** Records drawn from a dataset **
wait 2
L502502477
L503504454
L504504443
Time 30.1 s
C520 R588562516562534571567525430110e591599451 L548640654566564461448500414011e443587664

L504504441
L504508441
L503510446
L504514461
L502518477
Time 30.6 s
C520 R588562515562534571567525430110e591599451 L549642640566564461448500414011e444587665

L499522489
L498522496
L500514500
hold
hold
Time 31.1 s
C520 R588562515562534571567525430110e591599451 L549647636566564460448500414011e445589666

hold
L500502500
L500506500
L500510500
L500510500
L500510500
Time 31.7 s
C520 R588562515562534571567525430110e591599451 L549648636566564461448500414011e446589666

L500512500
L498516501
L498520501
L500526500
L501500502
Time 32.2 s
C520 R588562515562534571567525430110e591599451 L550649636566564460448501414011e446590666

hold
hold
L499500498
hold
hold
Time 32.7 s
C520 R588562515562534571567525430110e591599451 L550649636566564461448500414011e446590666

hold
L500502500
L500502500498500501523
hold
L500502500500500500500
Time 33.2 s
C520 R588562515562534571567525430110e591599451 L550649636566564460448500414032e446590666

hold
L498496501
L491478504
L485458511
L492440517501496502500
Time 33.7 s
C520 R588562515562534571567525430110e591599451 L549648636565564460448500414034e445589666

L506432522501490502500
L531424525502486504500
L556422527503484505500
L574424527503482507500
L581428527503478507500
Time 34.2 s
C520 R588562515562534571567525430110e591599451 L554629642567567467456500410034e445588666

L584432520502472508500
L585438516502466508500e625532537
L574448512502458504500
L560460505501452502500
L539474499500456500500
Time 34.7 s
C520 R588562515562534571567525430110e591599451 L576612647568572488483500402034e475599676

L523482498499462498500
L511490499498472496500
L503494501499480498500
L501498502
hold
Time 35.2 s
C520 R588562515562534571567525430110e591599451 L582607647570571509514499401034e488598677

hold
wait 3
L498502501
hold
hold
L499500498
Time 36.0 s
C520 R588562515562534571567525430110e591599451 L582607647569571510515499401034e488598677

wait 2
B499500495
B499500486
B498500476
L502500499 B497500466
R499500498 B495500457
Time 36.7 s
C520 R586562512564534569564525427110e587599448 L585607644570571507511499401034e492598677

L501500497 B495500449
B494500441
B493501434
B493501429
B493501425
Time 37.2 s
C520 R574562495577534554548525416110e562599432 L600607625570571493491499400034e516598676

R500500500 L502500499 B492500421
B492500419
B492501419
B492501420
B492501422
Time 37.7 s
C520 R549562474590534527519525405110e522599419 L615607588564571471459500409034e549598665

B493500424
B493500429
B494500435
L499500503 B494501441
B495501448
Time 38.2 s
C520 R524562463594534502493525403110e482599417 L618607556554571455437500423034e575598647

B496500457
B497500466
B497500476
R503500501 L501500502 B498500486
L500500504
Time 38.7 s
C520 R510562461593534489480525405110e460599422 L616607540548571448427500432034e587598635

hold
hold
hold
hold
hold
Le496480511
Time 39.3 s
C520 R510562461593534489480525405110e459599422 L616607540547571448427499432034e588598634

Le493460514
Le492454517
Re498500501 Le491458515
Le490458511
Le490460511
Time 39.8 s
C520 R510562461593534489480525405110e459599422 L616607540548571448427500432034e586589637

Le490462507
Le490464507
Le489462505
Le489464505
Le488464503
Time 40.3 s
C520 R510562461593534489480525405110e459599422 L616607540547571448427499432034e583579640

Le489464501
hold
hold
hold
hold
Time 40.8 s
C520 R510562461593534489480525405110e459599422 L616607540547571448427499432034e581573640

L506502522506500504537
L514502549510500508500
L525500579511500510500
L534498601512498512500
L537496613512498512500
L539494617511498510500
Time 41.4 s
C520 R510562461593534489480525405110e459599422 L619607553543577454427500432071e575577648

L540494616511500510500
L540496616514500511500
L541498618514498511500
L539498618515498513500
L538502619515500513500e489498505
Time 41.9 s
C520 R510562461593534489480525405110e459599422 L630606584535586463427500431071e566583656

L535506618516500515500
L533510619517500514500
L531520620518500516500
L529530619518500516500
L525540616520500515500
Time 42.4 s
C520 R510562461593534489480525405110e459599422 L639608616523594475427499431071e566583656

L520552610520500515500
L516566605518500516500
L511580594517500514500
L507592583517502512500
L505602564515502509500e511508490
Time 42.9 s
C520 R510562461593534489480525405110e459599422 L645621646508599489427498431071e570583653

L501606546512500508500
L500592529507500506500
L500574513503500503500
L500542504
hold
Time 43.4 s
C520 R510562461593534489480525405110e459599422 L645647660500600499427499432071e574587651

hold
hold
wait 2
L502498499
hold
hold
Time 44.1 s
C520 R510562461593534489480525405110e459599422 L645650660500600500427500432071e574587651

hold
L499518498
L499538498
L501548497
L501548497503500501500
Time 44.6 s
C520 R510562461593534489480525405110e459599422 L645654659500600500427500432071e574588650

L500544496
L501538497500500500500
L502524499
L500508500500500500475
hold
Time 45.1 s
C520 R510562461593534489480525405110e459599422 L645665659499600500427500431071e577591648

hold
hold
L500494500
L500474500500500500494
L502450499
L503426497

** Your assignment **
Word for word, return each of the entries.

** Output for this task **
wait 2
L502502477
L503504454
L504504443
Time 30.1 s
C520 R588562516562534571567525430110e591599451 L548640654566564461448500414011e443587664

L504504441
L504508441
L503510446
L504514461
L502518477
Time 30.6 s
C520 R588562515562534571567525430110e591599451 L549642640566564461448500414011e444587665

L499522489
L498522496
L500514500
hold
hold
Time 31.1 s
C520 R588562515562534571567525430110e591599451 L549647636566564460448500414011e445589666

hold
L500502500
L500506500
L500510500
L500510500
L500510500
Time 31.7 s
C520 R588562515562534571567525430110e591599451 L549648636566564461448500414011e446589666

L500512500
L498516501
L498520501
L500526500
L501500502
Time 32.2 s
C520 R588562515562534571567525430110e591599451 L550649636566564460448501414011e446590666

hold
hold
L499500498
hold
hold
Time 32.7 s
C520 R588562515562534571567525430110e591599451 L550649636566564461448500414011e446590666

hold
L500502500
L500502500498500501523
hold
L500502500500500500500
Time 33.2 s
C520 R588562515562534571567525430110e591599451 L550649636566564460448500414032e446590666

hold
L498496501
L491478504
L485458511
L492440517501496502500
Time 33.7 s
C520 R588562515562534571567525430110e591599451 L549648636565564460448500414034e445589666

L506432522501490502500
L531424525502486504500
L556422527503484505500
L574424527503482507500
L581428527503478507500
Time 34.2 s
C520 R588562515562534571567525430110e591599451 L554629642567567467456500410034e445588666

L584432520502472508500
L585438516502466508500e625532537
L574448512502458504500
L560460505501452502500
L539474499500456500500
Time 34.7 s
C520 R588562515562534571567525430110e591599451 L576612647568572488483500402034e475599676

L523482498499462498500
L511490499498472496500
L503494501499480498500
L501498502
hold
Time 35.2 s
C520 R588562515562534571567525430110e591599451 L582607647570571509514499401034e488598677

hold
wait 3
L498502501
hold
hold
L499500498
Time 36.0 s
C520 R588562515562534571567525430110e591599451 L582607647569571510515499401034e488598677

wait 2
B499500495
B499500486
B498500476
L502500499 B497500466
R499500498 B495500457
Time 36.7 s
C520 R586562512564534569564525427110e587599448 L585607644570571507511499401034e492598677

L501500497 B495500449
B494500441
B493501434
B493501429
B493501425
Time 37.2 s
C520 R574562495577534554548525416110e562599432 L600607625570571493491499400034e516598676

R500500500 L502500499 B492500421
B492500419
B492501419
B492501420
B492501422
Time 37.7 s
C520 R549562474590534527519525405110e522599419 L615607588564571471459500409034e549598665

B493500424
B493500429
B494500435
L499500503 B494501441
B495501448
Time 38.2 s
C520 R524562463594534502493525403110e482599417 L618607556554571455437500423034e575598647

B496500457
B497500466
B497500476
R503500501 L501500502 B498500486
L500500504
Time 38.7 s
C520 R510562461593534489480525405110e460599422 L616607540548571448427500432034e587598635

hold
hold
hold
hold
hold
Le496480511
Time 39.3 s
C520 R510562461593534489480525405110e459599422 L616607540547571448427499432034e588598634

Le493460514
Le492454517
Re498500501 Le491458515
Le490458511
Le490460511
Time 39.8 s
C520 R510562461593534489480525405110e459599422 L616607540548571448427500432034e586589637

Le490462507
Le490464507
Le489462505
Le489464505
Le488464503
Time 40.3 s
C520 R510562461593534489480525405110e459599422 L616607540547571448427499432034e583579640

Le489464501
hold
hold
hold
hold
Time 40.8 s
C520 R510562461593534489480525405110e459599422 L616607540547571448427499432034e581573640

L506502522506500504537
L514502549510500508500
L525500579511500510500
L534498601512498512500
L537496613512498512500
L539494617511498510500
Time 41.4 s
C520 R510562461593534489480525405110e459599422 L619607553543577454427500432071e575577648

L540494616511500510500
L540496616514500511500
L541498618514498511500
L539498618515498513500
L538502619515500513500e489498505
Time 41.9 s
C520 R510562461593534489480525405110e459599422 L630606584535586463427500431071e566583656

L535506618516500515500
L533510619517500514500
L531520620518500516500
L529530619518500516500
L525540616520500515500
Time 42.4 s
C520 R510562461593534489480525405110e459599422 L639608616523594475427499431071e566583656

L520552610520500515500
L516566605518500516500
L511580594517500514500
L507592583517502512500
L505602564515502509500e511508490
Time 42.9 s
C520 R510562461593534489480525405110e459599422 L645621646508599489427498431071e570583653

L501606546512500508500
L500592529507500506500
L500574513503500503500
L500542504
hold
Time 43.4 s
C520 R510562461593534489480525405110e459599422 L645647660500600499427499432071e574587651

hold
hold
wait 2
L502498499
hold
hold
Time 44.1 s
C520 R510562461593534489480525405110e459599422 L645650660500600500427500432071e574587651

hold
L499518498
L499538498
L501548497
L501548497503500501500
Time 44.6 s
C520 R510562461593534489480525405110e459599422 L645654659500600500427500432071e574588650

L500544496
L501538497500500500500
L502524499
L500508500500500500475
hold
Time 45.1 s
C520 R510562461593534489480525405110e459599422 L645665659499600500427500431071e577591648

hold
hold
L500494500
L500474500500500500494
L502450499
L503426497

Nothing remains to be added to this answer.